Defences are open to all members of the campus community as well as the general public. Registration is not required for in person defences.
ABSTRACT
The response of ectomycorrhizal fungi (EMF) to high elevation logging is understudied. Furthermore, studies of EMF communities after logging often focus on openings without examining adjacent uncut forests. This study investigated EMF communities on Engelmann spruce and subalpine fir roots in and surrounding openings in interior British Columbia. Studies conducted at the same site three seasons after logging found a decline in EMF richness and diversity (i) on roots of cut trees as they died; and (ii) on roots of young seedlings planted at > 16 m into the openings as compared to seedlings planted at the forest edge. Additionally, EMF communities in the openings remained different from those in the forest 15 years after logging. I returned to the same site 27 years after logging; I hypothesized that forest influence on EMF richness and community composition would not have progressed further into the openings since last studied due to persisting environmental heterogeneity between the openings and forest. I also investigated the EMF community in the forest for the first time at this site. I conducted Pacific Bioscience (PacBio) sequencing on ectomycorrhizal root tips of spruce and fir collected from the forest and openings and found that the EMF community in the forest was still different than that in the openings. The forest community had 76.35% greater richness and an overall different composition than opening communities. While the forest was characterized by late-seral associated taxa such as Russula spp., opening communities were still characterized by ruderal taxa including Amphinema byssoides and Thelephora terrestris.
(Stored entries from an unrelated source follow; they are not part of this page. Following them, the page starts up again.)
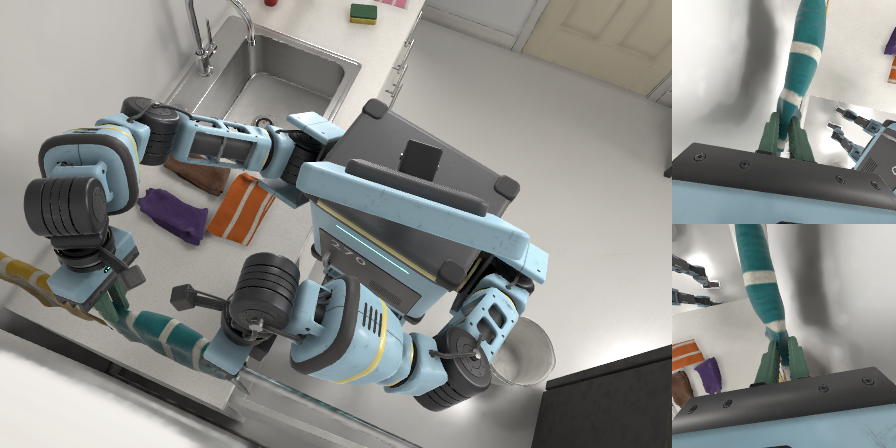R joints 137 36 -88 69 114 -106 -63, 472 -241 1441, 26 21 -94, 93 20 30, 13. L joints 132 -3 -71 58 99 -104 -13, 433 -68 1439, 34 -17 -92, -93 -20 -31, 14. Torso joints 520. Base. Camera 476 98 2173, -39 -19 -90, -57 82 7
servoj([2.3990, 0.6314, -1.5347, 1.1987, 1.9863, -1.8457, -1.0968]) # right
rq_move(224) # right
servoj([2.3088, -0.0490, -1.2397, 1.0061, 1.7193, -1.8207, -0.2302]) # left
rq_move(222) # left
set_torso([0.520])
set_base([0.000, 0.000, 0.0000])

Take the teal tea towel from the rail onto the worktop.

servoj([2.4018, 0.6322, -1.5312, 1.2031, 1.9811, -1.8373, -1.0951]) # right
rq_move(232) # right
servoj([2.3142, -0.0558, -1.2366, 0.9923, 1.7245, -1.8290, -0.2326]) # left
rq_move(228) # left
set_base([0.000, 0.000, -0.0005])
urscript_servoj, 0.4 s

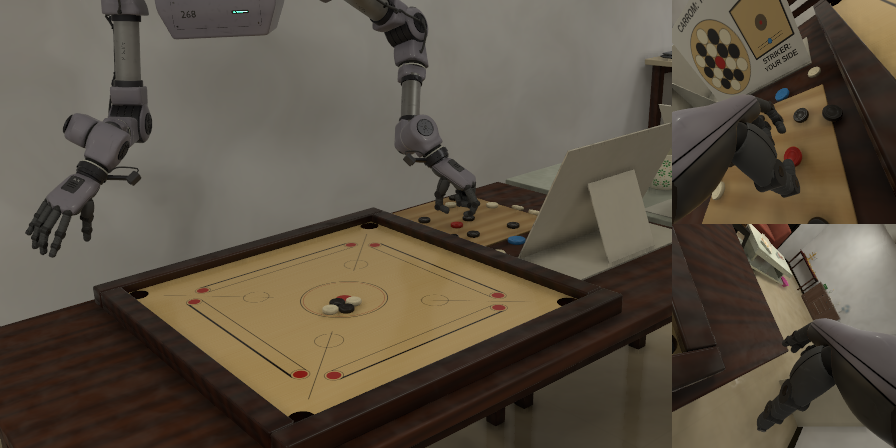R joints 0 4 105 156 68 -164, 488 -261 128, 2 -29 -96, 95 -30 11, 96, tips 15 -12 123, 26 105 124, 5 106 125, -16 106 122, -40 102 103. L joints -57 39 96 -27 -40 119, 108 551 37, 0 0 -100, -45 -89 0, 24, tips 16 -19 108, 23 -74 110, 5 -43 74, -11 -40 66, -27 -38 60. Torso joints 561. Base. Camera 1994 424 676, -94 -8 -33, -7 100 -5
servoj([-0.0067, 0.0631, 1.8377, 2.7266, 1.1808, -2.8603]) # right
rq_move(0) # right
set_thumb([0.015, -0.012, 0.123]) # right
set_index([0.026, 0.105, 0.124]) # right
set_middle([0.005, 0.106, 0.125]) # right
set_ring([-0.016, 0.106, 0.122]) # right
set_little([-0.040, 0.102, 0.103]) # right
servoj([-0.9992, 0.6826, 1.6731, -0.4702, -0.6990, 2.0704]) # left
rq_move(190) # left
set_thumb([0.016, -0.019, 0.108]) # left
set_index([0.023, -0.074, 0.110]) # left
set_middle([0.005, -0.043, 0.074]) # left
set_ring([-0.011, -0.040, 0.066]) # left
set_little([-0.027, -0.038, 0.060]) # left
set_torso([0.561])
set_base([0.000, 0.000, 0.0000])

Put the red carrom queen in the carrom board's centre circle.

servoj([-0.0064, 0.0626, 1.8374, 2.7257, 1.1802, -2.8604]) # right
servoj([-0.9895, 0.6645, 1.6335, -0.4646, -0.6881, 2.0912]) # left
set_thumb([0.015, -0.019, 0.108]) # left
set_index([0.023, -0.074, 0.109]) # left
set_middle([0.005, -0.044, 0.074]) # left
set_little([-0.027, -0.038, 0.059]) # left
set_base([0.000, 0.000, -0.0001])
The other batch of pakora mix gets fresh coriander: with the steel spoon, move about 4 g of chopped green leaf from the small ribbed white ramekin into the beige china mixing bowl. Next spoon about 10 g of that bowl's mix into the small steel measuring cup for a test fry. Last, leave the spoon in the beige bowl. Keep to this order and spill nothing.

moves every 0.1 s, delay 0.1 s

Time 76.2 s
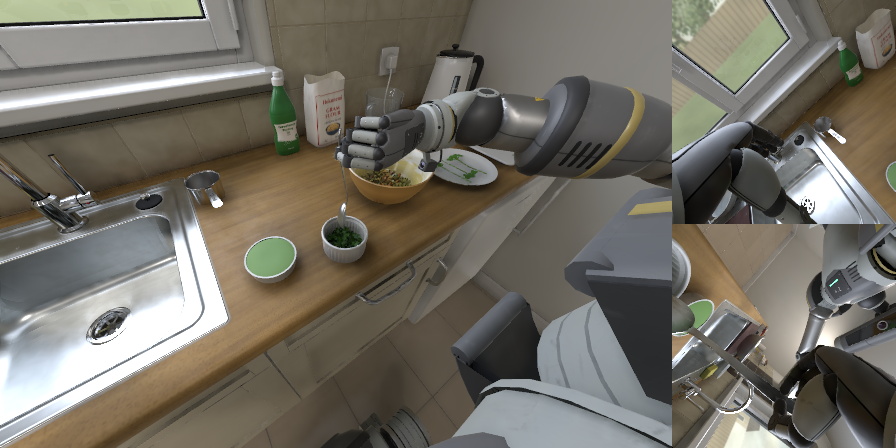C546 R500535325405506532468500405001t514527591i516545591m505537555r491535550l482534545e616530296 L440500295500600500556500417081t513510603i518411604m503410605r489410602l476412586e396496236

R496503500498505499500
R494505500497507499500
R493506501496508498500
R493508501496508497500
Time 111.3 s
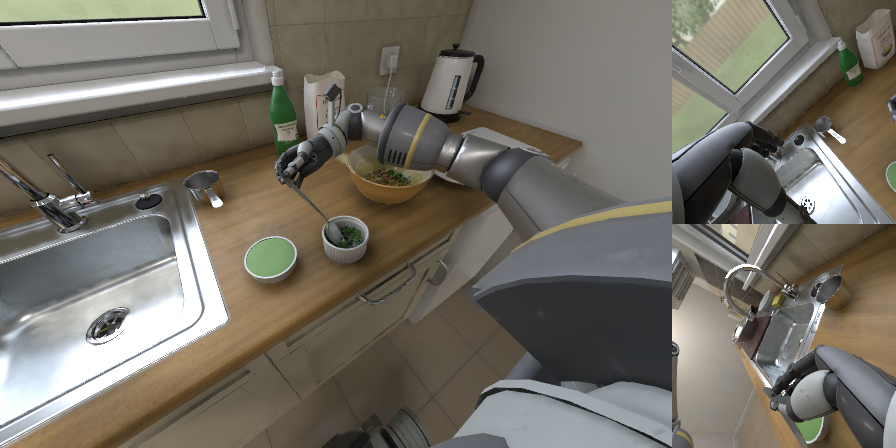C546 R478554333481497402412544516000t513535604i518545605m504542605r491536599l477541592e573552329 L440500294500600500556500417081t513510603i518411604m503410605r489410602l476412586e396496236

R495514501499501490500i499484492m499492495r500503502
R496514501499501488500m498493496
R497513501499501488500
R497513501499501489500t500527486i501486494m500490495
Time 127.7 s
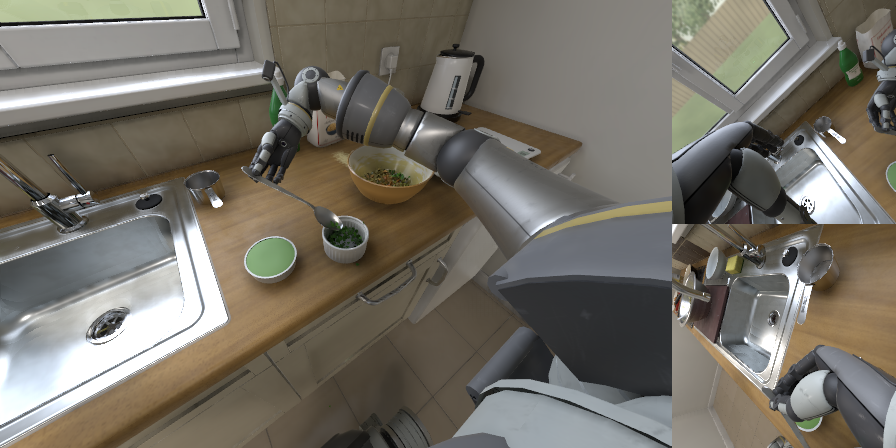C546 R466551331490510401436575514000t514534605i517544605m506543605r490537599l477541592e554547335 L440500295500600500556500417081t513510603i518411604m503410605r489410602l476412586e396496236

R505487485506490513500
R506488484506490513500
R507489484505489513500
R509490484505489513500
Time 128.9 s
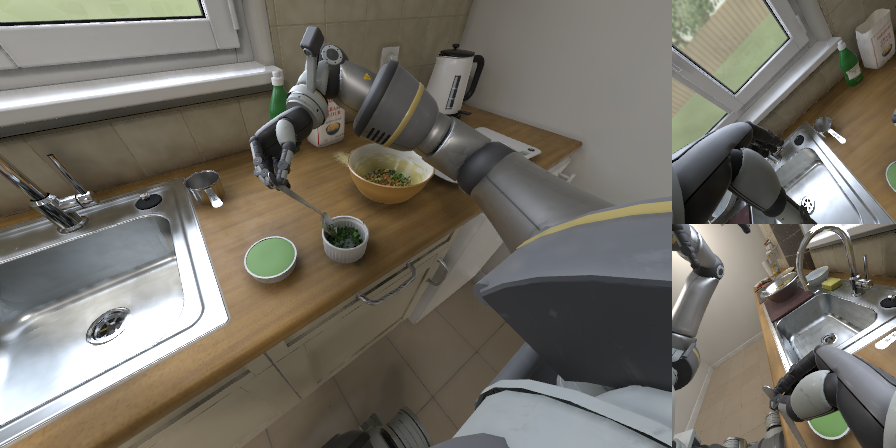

I also found (i) no change in the extent of forest influence on EMF richness or community composition in the openings; and (ii) no threshold distance into the forest at which EMF richness or community composition changed. These findings indicate that though EMF succession in the openings is slow after logging, the EMF community in the surrounding uncut forest is not strongly affected by fragmentation. Therefore, similar forests may benefit from methods of timber harvest that increase forest influence by maximizing the edge to area ratio of openings or increasing environmental homogeneity between the forest and openings.